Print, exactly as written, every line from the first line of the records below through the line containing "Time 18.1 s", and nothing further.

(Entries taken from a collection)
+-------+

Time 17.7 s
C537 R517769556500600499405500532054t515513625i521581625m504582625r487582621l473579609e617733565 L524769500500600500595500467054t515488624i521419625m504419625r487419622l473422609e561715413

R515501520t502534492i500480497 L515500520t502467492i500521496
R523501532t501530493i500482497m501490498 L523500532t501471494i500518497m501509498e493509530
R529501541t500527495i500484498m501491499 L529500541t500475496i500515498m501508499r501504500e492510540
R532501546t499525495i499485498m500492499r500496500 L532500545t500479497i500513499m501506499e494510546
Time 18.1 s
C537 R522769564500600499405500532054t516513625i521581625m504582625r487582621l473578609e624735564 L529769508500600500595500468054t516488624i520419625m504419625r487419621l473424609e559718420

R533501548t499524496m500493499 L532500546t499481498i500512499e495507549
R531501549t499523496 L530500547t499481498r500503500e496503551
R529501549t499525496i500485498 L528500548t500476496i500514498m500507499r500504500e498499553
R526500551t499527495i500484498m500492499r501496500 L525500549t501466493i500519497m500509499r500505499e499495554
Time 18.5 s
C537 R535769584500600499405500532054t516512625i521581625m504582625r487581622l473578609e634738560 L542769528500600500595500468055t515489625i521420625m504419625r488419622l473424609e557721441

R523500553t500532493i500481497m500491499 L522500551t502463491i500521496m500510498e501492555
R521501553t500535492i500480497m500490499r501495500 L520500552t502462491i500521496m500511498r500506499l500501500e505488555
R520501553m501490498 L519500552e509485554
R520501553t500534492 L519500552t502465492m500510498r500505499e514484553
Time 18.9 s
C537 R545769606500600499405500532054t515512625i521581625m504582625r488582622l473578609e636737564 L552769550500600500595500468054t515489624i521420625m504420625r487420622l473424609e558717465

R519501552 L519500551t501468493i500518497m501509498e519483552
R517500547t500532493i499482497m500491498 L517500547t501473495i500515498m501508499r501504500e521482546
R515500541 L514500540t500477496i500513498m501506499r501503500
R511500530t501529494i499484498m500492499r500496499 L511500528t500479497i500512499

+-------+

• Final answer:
Time 17.7 s
C537 R517769556500600499405500532054t515513625i521581625m504582625r487582621l473579609e617733565 L524769500500600500595500467054t515488624i521419625m504419625r487419622l473422609e561715413

R515501520t502534492i500480497 L515500520t502467492i500521496
R523501532t501530493i500482497m501490498 L523500532t501471494i500518497m501509498e493509530
R529501541t500527495i500484498m501491499 L529500541t500475496i500515498m501508499r501504500e492510540
R532501546t499525495i499485498m500492499r500496500 L532500545t500479497i500513499m501506499e494510546
Time 18.1 s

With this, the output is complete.